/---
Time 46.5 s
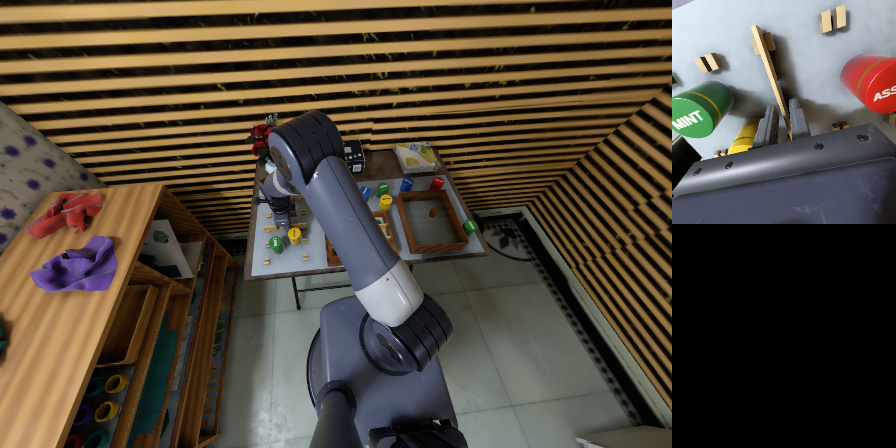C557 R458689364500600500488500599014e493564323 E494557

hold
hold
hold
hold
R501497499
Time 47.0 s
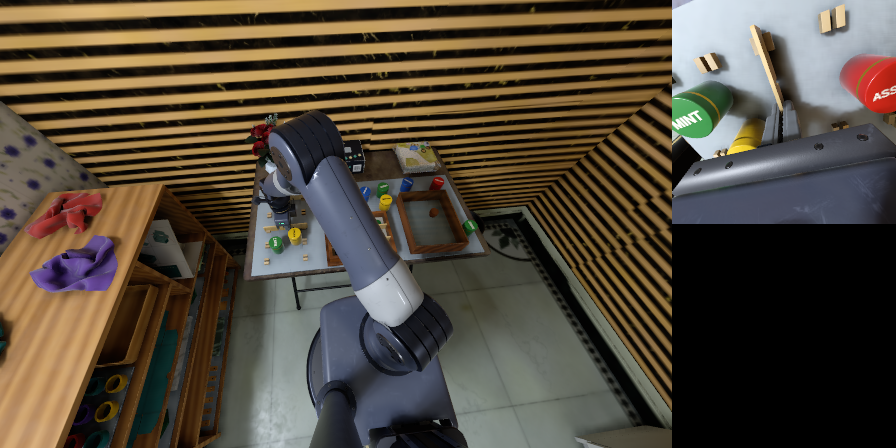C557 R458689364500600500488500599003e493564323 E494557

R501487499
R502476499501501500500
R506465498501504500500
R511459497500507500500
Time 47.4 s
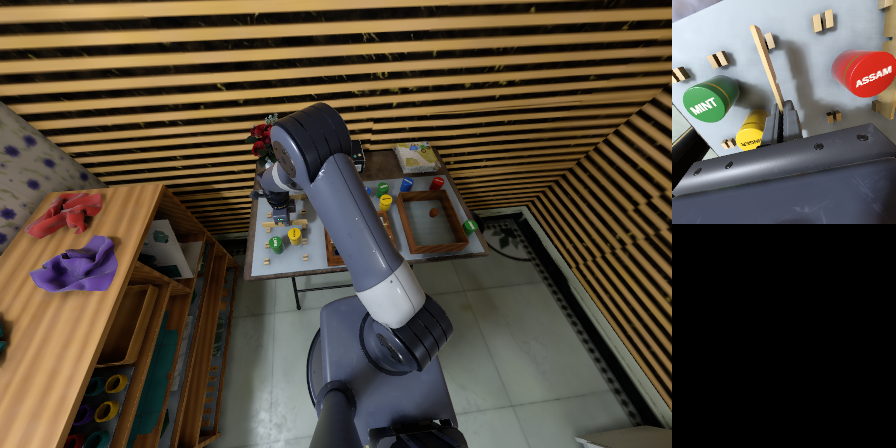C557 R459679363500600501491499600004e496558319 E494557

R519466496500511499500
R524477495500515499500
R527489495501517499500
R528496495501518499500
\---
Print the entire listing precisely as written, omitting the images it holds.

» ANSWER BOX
Time 46.5 s
C557 R458689364500600500488500599014e493564323 E494557

hold
hold
hold
hold
R501497499
Time 47.0 s
C557 R458689364500600500488500599003e493564323 E494557

R501487499
R502476499501501500500
R506465498501504500500
R511459497500507500500
Time 47.4 s
C557 R459679363500600501491499600004e496558319 E494557

R519466496500511499500
R524477495500515499500
R527489495501517499500
R528496495501518499500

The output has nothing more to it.